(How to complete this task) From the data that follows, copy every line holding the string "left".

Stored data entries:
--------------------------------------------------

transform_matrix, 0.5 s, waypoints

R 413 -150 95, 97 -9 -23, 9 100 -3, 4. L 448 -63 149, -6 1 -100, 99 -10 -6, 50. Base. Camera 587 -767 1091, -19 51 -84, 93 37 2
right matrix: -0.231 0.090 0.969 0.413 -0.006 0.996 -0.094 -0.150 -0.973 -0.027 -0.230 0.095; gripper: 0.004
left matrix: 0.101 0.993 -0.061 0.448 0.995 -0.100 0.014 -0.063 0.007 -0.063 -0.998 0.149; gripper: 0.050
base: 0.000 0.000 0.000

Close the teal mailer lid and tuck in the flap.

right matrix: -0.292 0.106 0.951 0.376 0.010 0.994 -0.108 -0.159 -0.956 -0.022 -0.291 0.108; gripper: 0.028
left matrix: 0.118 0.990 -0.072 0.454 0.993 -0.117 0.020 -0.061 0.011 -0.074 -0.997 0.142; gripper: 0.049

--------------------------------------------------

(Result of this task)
left matrix: 0.101 0.993 -0.061 0.448 0.995 -0.100 0.014 -0.063 0.007 -0.063 -0.998 0.149; gripper: 0.050
left matrix: 0.118 0.990 -0.072 0.454 0.993 -0.117 0.020 -0.061 0.011 -0.074 -0.997 0.142; gripper: 0.049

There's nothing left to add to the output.